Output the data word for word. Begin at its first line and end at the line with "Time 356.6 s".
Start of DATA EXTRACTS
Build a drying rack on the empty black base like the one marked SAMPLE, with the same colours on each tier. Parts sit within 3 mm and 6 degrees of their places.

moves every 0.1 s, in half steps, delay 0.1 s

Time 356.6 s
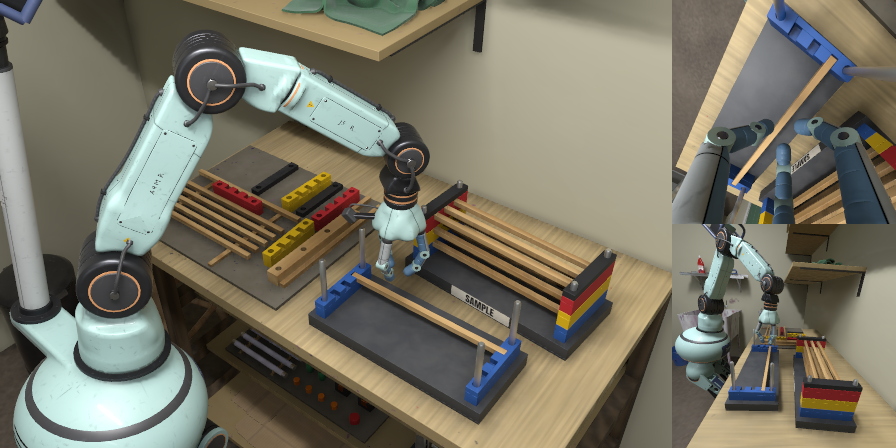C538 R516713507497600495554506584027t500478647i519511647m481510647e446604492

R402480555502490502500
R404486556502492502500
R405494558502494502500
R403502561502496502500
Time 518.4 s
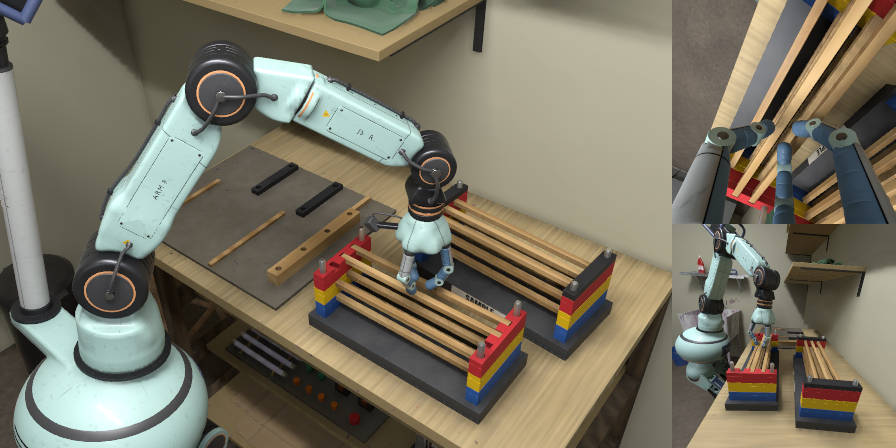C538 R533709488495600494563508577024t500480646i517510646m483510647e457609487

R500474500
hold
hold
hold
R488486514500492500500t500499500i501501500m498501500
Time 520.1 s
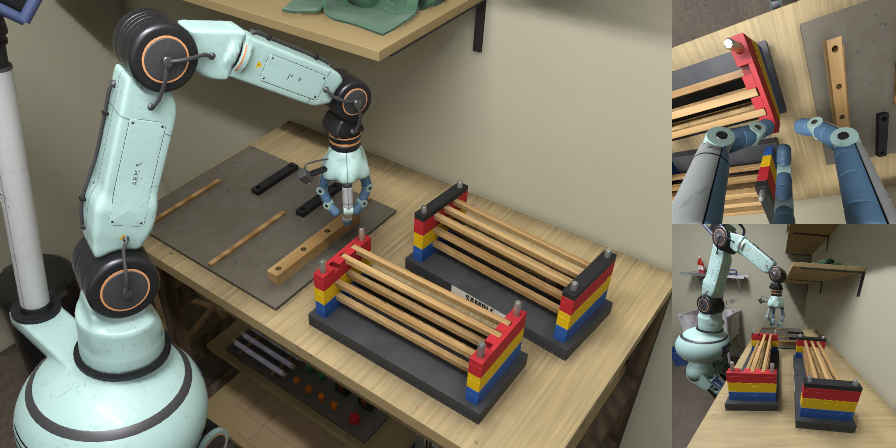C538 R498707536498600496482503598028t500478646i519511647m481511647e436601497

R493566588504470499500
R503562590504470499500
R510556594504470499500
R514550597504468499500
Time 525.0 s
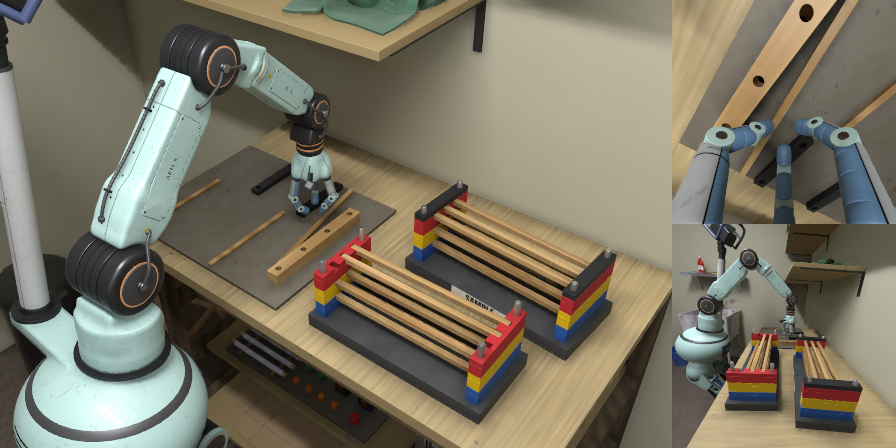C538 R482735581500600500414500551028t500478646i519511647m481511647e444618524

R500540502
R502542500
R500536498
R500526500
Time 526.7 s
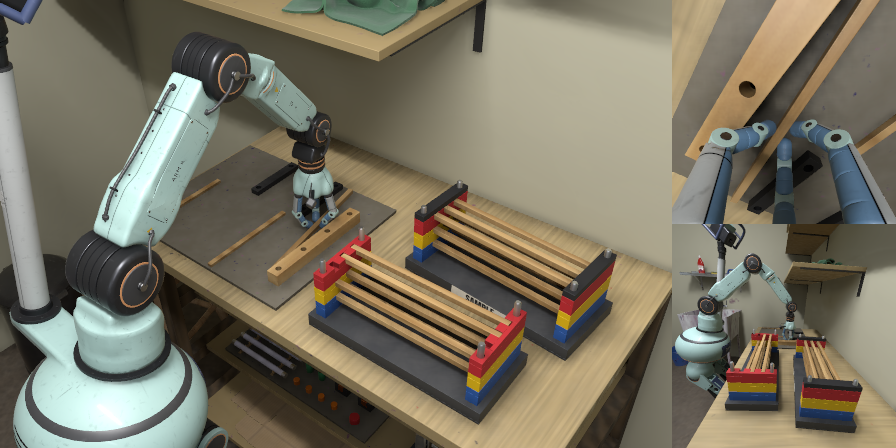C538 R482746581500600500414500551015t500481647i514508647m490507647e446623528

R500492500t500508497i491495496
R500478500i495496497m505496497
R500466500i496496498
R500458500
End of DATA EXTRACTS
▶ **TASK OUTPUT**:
Build a drying rack on the empty black base like the one marked SAMPLE, with the same colours on each tier. Parts sit within 3 mm and 6 degrees of their places.

moves every 0.1 s, in half steps, delay 0.1 s

Time 356.6 s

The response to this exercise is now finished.